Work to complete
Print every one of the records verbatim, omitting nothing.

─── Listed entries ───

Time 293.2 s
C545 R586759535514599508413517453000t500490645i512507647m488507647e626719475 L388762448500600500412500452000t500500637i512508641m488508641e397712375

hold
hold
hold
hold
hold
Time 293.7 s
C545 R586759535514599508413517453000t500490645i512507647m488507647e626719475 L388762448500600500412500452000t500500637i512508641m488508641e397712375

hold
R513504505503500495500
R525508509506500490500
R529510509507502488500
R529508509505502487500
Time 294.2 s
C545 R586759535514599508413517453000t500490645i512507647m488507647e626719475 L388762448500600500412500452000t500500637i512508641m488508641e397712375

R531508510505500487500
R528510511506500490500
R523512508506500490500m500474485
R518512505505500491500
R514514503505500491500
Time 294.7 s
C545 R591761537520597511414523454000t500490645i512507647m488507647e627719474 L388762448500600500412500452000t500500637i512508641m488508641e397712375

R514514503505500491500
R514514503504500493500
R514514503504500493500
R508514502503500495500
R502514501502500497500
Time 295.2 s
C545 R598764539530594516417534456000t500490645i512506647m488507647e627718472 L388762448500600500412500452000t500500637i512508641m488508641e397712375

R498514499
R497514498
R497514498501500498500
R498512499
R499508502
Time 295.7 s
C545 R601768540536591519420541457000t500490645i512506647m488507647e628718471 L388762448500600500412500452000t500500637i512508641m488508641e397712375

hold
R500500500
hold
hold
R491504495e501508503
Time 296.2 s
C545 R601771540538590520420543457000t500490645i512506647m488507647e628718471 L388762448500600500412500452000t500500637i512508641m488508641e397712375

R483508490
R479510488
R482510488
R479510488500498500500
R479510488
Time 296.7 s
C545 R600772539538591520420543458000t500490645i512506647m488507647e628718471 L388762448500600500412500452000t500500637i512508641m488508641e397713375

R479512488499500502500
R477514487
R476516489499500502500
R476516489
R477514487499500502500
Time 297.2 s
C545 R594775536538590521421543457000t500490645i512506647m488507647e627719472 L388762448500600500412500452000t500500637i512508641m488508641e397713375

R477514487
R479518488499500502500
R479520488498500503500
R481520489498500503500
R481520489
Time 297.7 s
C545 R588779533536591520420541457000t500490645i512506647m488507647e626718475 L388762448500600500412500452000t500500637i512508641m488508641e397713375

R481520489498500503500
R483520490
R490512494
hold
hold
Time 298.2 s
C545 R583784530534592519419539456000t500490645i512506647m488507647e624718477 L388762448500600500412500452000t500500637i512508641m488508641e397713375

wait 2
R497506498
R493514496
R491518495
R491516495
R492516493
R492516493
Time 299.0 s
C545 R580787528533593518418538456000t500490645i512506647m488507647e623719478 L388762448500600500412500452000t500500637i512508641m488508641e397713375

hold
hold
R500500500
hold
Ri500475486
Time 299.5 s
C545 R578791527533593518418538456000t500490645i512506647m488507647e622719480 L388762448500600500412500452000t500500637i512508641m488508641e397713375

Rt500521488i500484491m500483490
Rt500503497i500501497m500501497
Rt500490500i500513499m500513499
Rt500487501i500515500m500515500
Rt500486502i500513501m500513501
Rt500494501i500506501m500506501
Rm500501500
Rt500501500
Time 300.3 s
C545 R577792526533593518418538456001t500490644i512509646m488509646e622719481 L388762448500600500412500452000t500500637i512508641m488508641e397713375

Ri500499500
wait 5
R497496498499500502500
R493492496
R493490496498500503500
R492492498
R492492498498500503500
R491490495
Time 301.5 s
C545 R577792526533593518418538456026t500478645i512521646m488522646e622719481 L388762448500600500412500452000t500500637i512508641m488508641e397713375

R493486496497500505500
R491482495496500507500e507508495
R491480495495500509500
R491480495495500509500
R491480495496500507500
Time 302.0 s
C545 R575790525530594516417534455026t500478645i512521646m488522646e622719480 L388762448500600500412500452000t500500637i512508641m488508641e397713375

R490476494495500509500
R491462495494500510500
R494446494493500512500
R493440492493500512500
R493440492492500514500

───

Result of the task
Time 293.2 s
C545 R586759535514599508413517453000t500490645i512507647m488507647e626719475 L388762448500600500412500452000t500500637i512508641m488508641e397712375

hold
hold
hold
hold
hold
Time 293.7 s
C545 R586759535514599508413517453000t500490645i512507647m488507647e626719475 L388762448500600500412500452000t500500637i512508641m488508641e397712375

hold
R513504505503500495500
R525508509506500490500
R529510509507502488500
R529508509505502487500
Time 294.2 s
C545 R586759535514599508413517453000t500490645i512507647m488507647e626719475 L388762448500600500412500452000t500500637i512508641m488508641e397712375

R531508510505500487500
R528510511506500490500
R523512508506500490500m500474485
R518512505505500491500
R514514503505500491500
Time 294.7 s
C545 R591761537520597511414523454000t500490645i512507647m488507647e627719474 L388762448500600500412500452000t500500637i512508641m488508641e397712375

R514514503505500491500
R514514503504500493500
R514514503504500493500
R508514502503500495500
R502514501502500497500
Time 295.2 s
C545 R598764539530594516417534456000t500490645i512506647m488507647e627718472 L388762448500600500412500452000t500500637i512508641m488508641e397712375

R498514499
R497514498
R497514498501500498500
R498512499
R499508502
Time 295.7 s
C545 R601768540536591519420541457000t500490645i512506647m488507647e628718471 L388762448500600500412500452000t500500637i512508641m488508641e397712375

hold
R500500500
hold
hold
R491504495e501508503
Time 296.2 s
C545 R601771540538590520420543457000t500490645i512506647m488507647e628718471 L388762448500600500412500452000t500500637i512508641m488508641e397712375

R483508490
R479510488
R482510488
R479510488500498500500
R479510488
Time 296.7 s
C545 R600772539538591520420543458000t500490645i512506647m488507647e628718471 L388762448500600500412500452000t500500637i512508641m488508641e397713375

R479512488499500502500
R477514487
R476516489499500502500
R476516489
R477514487499500502500
Time 297.2 s
C545 R594775536538590521421543457000t500490645i512506647m488507647e627719472 L388762448500600500412500452000t500500637i512508641m488508641e397713375

R477514487
R479518488499500502500
R479520488498500503500
R481520489498500503500
R481520489
Time 297.7 s
C545 R588779533536591520420541457000t500490645i512506647m488507647e626718475 L388762448500600500412500452000t500500637i512508641m488508641e397713375

R481520489498500503500
R483520490
R490512494
hold
hold
Time 298.2 s
C545 R583784530534592519419539456000t500490645i512506647m488507647e624718477 L388762448500600500412500452000t500500637i512508641m488508641e397713375

wait 2
R497506498
R493514496
R491518495
R491516495
R492516493
R492516493
Time 299.0 s
C545 R580787528533593518418538456000t500490645i512506647m488507647e623719478 L388762448500600500412500452000t500500637i512508641m488508641e397713375

hold
hold
R500500500
hold
Ri500475486
Time 299.5 s
C545 R578791527533593518418538456000t500490645i512506647m488507647e622719480 L388762448500600500412500452000t500500637i512508641m488508641e397713375

Rt500521488i500484491m500483490
Rt500503497i500501497m500501497
Rt500490500i500513499m500513499
Rt500487501i500515500m500515500
Rt500486502i500513501m500513501
Rt500494501i500506501m500506501
Rm500501500
Rt500501500
Time 300.3 s
C545 R577792526533593518418538456001t500490644i512509646m488509646e622719481 L388762448500600500412500452000t500500637i512508641m488508641e397713375

Ri500499500
wait 5
R497496498499500502500
R493492496
R493490496498500503500
R492492498
R492492498498500503500
R491490495
Time 301.5 s
C545 R577792526533593518418538456026t500478645i512521646m488522646e622719481 L388762448500600500412500452000t500500637i512508641m488508641e397713375

R493486496497500505500
R491482495496500507500e507508495
R491480495495500509500
R491480495495500509500
R491480495496500507500
Time 302.0 s
C545 R575790525530594516417534455026t500478645i512521646m488522646e622719480 L388762448500600500412500452000t500500637i512508641m488508641e397713375

R490476494495500509500
R491462495494500510500
R494446494493500512500
R493440492493500512500
R493440492492500514500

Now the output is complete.